Par-delà ces aspects techniques, les houleux débats suscités par la nouvelle loi électorale avait trait également à des réserves et appréhensions d’ordre politique quant a la démarche ayant prévalu à son élaboration. Toutes choses qui expliquent, selon Souleymane De, la nécessité d’insuffler une dose d’inclusivité au projet gouvernemental par l’élargissement des écoutes parlementaires à l’ensemble des acteurs concernés par le processus électoral, aux fins de disposer d’une loi consensuelle. «Une loi électorale des Maliens et non d’un clan», a-t-il martelé, à la suite de la ministre porteuse du projet, qui a plaidé pour une prise de recul des membres du CNT face aux enjeux et à la teneur refondatrice de la nouvelle loi électorale.
Et pour cause, le Gouvernement Choguel, selon la ministre Dicko, ne se reconnaît point dans les amendements qui visent l’AIGE de sa substance ni dans les accusations de non – inclusivité et accepte visiblement un tel épilogue de la procédure législative telle une camisole de force. Il reste que l’ultime dénouement reste suspendu à un arbitrage éventuel du chef de l’Exécutif qui a le choix de renvoyer le texte en seconde lecture ou de consacrer son abrogation en l’ignorant tout simplement au profit du statut-quo ante dans le processus électoral. Il peut tout aussi bien promulguer la loi en l’état et laisser le Premier ministre de tirer les conséquences de l’humiliation qui consiste à lui imposer la mise en œuvre de son PAG sans l’organe unique qu’il présente sur tous les toits comme la «colonne vertébrale» de la refondation.
Quelques réactions lors des débats…
Assarid Ag Imbarcaouane : « nous avons reçu le projet en décembre 2021. On s’attendait à une session extraordinaire qui n’a pas été convoquée. C’est seulement le 25 avril 2022 que nous avons commencé l’examen, juste après le passage du PM. Juste pour dire devant l’opinion nationale et internationale que le CNT n’a jamais failli à sa mission. Nous avons adopté toutes les lois déposées sur la table du CNT dans le temps. Et chaque fois que le gouvernement nous écrit pour prioriser une loi, nous l’avons toujours respectée. Nous ne sommes pas venus ici pour nous assumer, mais pour servir notre patrie».

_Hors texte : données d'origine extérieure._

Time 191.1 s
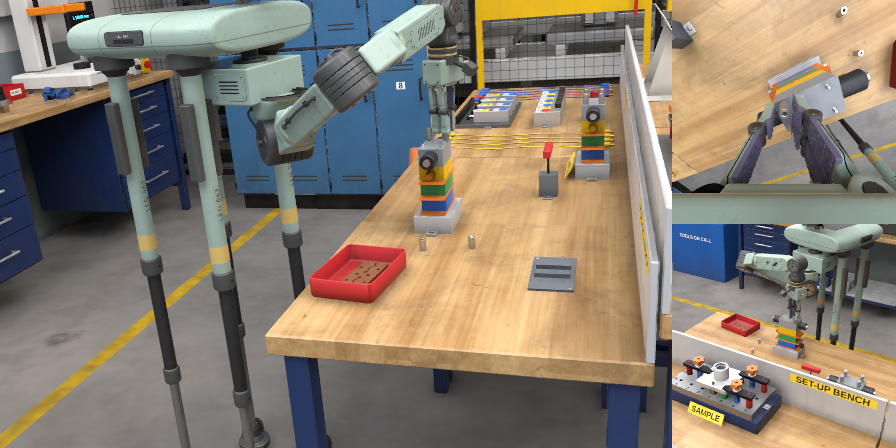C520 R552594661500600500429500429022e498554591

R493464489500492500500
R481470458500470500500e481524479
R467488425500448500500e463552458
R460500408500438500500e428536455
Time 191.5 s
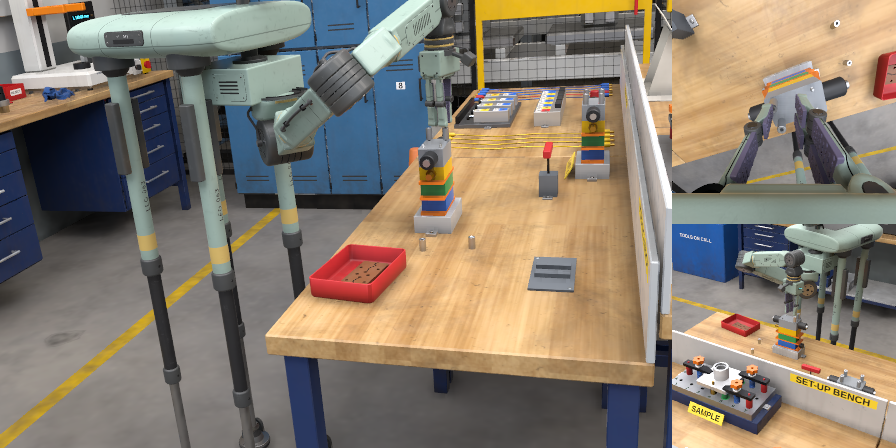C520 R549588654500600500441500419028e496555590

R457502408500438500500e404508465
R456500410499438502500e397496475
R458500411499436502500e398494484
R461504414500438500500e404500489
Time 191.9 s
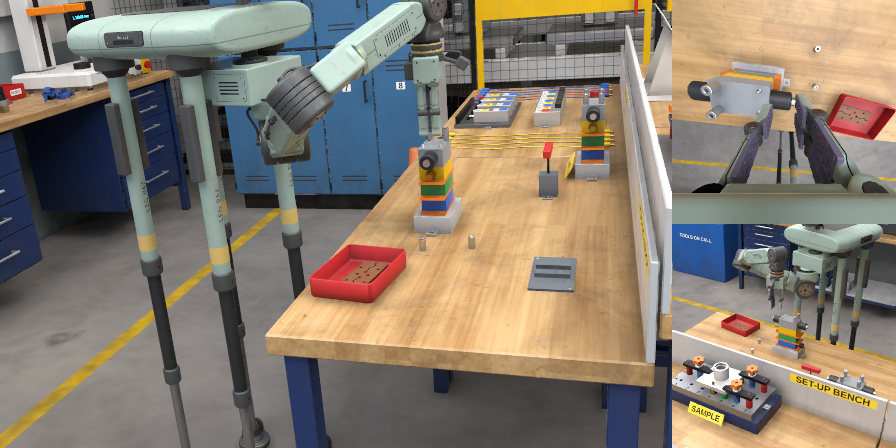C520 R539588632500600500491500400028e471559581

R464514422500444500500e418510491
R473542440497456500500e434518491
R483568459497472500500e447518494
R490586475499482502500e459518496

Nouhoum Sarr : « je rends un hommage appuyé à la commission des lois pour avoir toiletté cette loi et enlevé ses aspérités. La refondation du Mali a commencé et elle se poursuivra contre vents et marrées. Le Mali sera refondé, non pas autour d’un homme et de son clan mais autour des valeurs républicaines».
Molaye Keita : « nous sommes face à notre responsabilité…La gestion d’un Etat n’est pas émotionnelle. Ça fait des mois, chaque fois qu’un membre du gouvernement sort à la télé, il répète que ce projet de loi est sur la table du CNT. Comme si le blocage était au niveau du CNT…On n’est pas là pour défendre un clan mais le pays. La loi électorale est pour les partis politiques. Et le CNT a eu le courage de les écouter».
Abdine Koumaré : « je suis surpris par le silence du président quant madame le ministre a taxé le CNT de tribunal…Nous sommes loin d’être un tribunal, nous sommes l’organe pour légitimer cette transition. Je souhaite que madame le ministre de retirer ce mot ».